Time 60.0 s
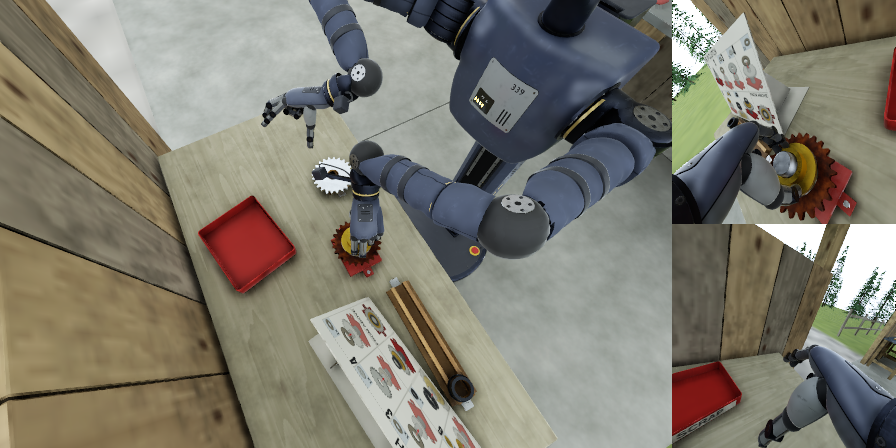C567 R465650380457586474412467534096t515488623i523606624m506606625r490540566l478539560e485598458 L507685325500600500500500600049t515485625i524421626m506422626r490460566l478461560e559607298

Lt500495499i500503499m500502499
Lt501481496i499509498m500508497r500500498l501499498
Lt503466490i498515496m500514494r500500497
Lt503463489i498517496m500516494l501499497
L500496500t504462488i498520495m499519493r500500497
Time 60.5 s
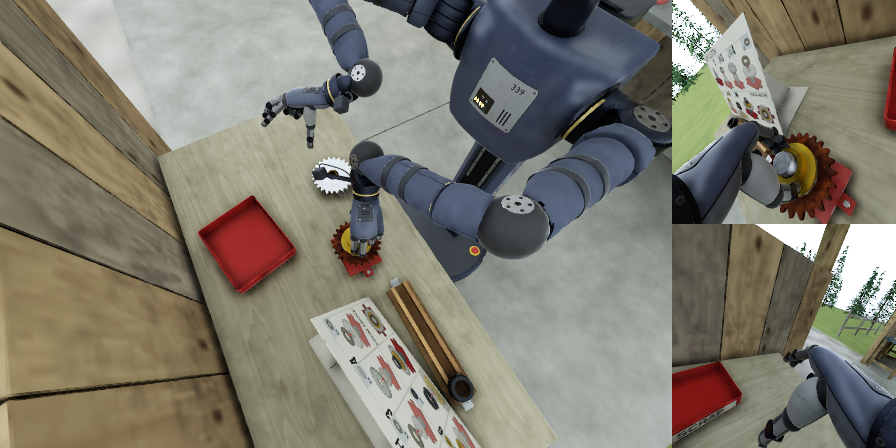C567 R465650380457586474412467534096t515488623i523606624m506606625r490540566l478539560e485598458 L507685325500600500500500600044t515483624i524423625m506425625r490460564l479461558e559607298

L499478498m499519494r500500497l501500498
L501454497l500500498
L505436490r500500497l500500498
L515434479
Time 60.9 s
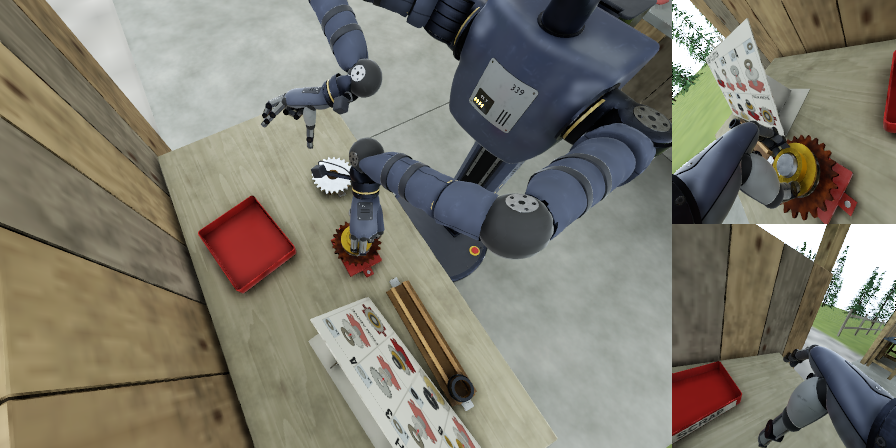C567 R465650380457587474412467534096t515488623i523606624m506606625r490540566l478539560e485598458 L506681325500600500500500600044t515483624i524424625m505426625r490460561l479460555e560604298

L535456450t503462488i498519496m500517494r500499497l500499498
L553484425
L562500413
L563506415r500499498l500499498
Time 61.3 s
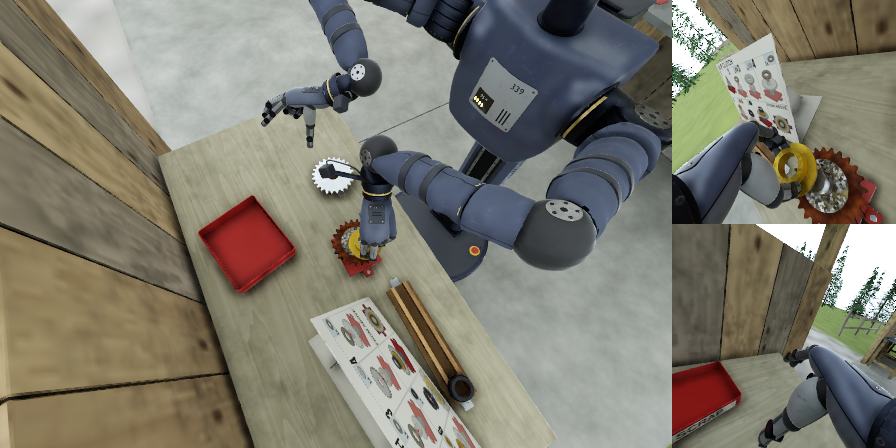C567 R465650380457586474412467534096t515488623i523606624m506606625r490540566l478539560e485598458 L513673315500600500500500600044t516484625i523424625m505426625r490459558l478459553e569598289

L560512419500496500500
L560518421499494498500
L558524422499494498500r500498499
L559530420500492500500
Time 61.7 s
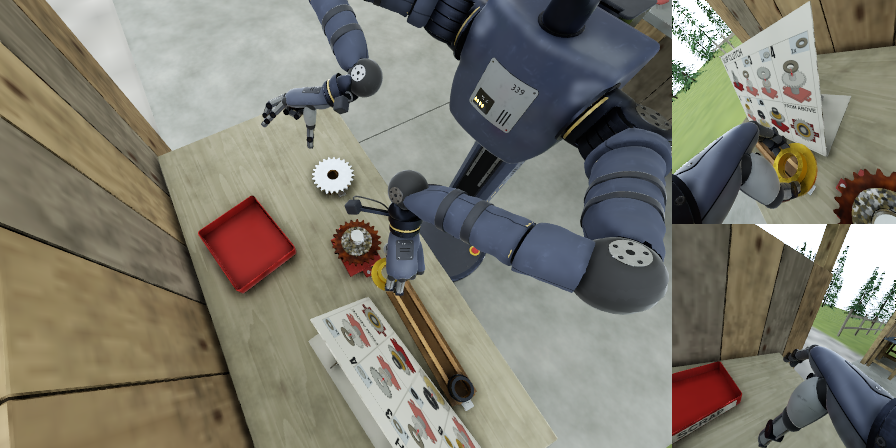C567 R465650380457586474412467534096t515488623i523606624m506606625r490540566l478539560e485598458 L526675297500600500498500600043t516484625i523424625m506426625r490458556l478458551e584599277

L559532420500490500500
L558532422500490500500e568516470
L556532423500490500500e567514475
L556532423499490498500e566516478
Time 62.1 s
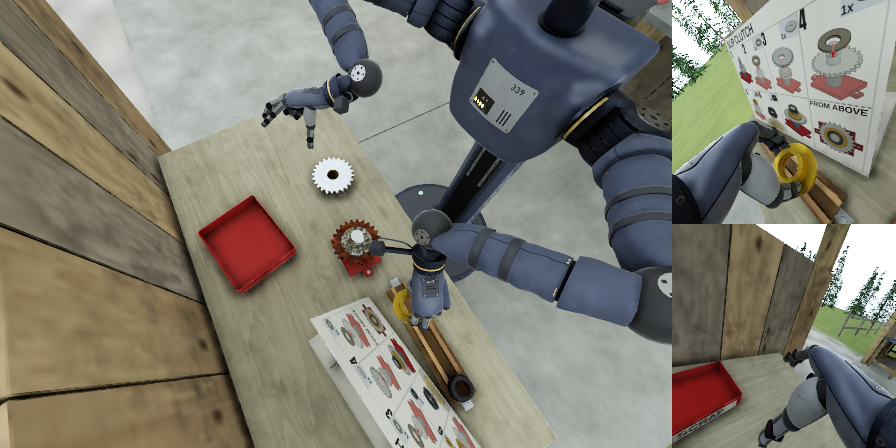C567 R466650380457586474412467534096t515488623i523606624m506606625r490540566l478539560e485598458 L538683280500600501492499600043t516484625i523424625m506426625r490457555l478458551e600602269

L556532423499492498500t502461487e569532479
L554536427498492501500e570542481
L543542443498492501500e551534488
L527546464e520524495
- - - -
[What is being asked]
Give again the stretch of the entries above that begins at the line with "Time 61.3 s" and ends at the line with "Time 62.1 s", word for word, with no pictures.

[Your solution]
Time 61.3 s
C567 R465650380457586474412467534096t515488623i523606624m506606625r490540566l478539560e485598458 L513673315500600500500500600044t516484625i523424625m505426625r490459558l478459553e569598289

L560512419500496500500
L560518421499494498500
L558524422499494498500r500498499
L559530420500492500500
Time 61.7 s
C567 R465650380457586474412467534096t515488623i523606624m506606625r490540566l478539560e485598458 L526675297500600500498500600043t516484625i523424625m506426625r490458556l478458551e584599277

L559532420500490500500
L558532422500490500500e568516470
L556532423500490500500e567514475
L556532423499490498500e566516478
Time 62.1 s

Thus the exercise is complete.